The OECD has recently documented 12 different forms of deliberation (reference below) though it notes that the most common form is a citizens’ jury. Based on its database of just under 300 deliberations, it describes a jury as being randomly sampled and typically having 35 members who meet for an average of four full days. This is the most common form in Australia though they are given a variety of names including people’s panel and community panel.

Three fundamental differences between deliberation and more standard engagement based on these principles are:

  • Deliberation – an expectation that the deliberating group comes to judgement, they consider information, weigh up options and come to collective agreement on a set of recommendations. In other forms of engagement, you are often only getting to the ideas or options stage – often a set of individual views that are aggregated to understand the range of views.
  • Representative – deliberation requires that the deliberating group is representative of the whole community and this is usually achieved through an independent random stratified process to match the demographics of the area. In Australia the two main providers for undertaking recruitment are Deliberately Engaging and the Sortition Foundation. Some facilitators may also provide this service.
  • Influential – there is an expectation that decision makers provide an up front promise of influence – that they will give weight to the recommendations to the greatest extent possible, and if a recommendation is not implemented that they will explain why.

There are a variety of resources available for councils and other organisations interested in deliberation. Here are three free guides or handbooks.

A Short Guide to Deliberative Engagement for Victorian Councils – MosaicLab

MosaicLab has produced a short guide specifically for Victorian Councils on implementing the deliberative elements of the new Act. It covers the principles of deliberation, provides a description of deliberation, a list of key decisions that an organisation needs to make in starting and during a deliberative process and a key section on how to scale deliberation up and down based on the principles. It is a practical guide and sets out the roles and  responsibilities of all parties (councillors, council staff, interest groups, process designer, facilitators, independent steering committees and recruiters) and information about how to deliberate in an online environment. An electronic copy is in the free downloads on the MosaicLab website or here.
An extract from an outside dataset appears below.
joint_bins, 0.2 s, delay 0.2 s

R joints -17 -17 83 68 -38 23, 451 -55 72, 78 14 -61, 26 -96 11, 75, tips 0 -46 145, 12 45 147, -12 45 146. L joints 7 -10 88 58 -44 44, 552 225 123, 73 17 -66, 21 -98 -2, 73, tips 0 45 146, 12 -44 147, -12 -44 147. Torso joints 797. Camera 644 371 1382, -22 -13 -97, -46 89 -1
Contact MosaicLab if you would like a hard copy version to share with councillors or other staff at your council.

Enabling National Initiatives to Take Democracy Beyond Elections & numerous other resources – new Democracy Foundation (nDF)

The newDemocracy Foundation has developed a deliberation handbook for deliberation for a United Nations project. They also have a multitude of resources on their website about deliberation including the overall process design for all the deliberations they have sponsored. The hand book has sections for politicians, department heads and project owners and project teams and facilitators. It also provides case studies from around the world.

View a copy here.

Innovative Citizen Participation and New Democratic Institutions – Catch the Deliberative Wave – OECD

This is a comprehensive analysis of deliberation around the globe and includes the principles of deliberation, documents 12 different forms of deliberation global trends in deliberation and provides a data base of just under 300 deliberative projects.

Available on the nDF website and here.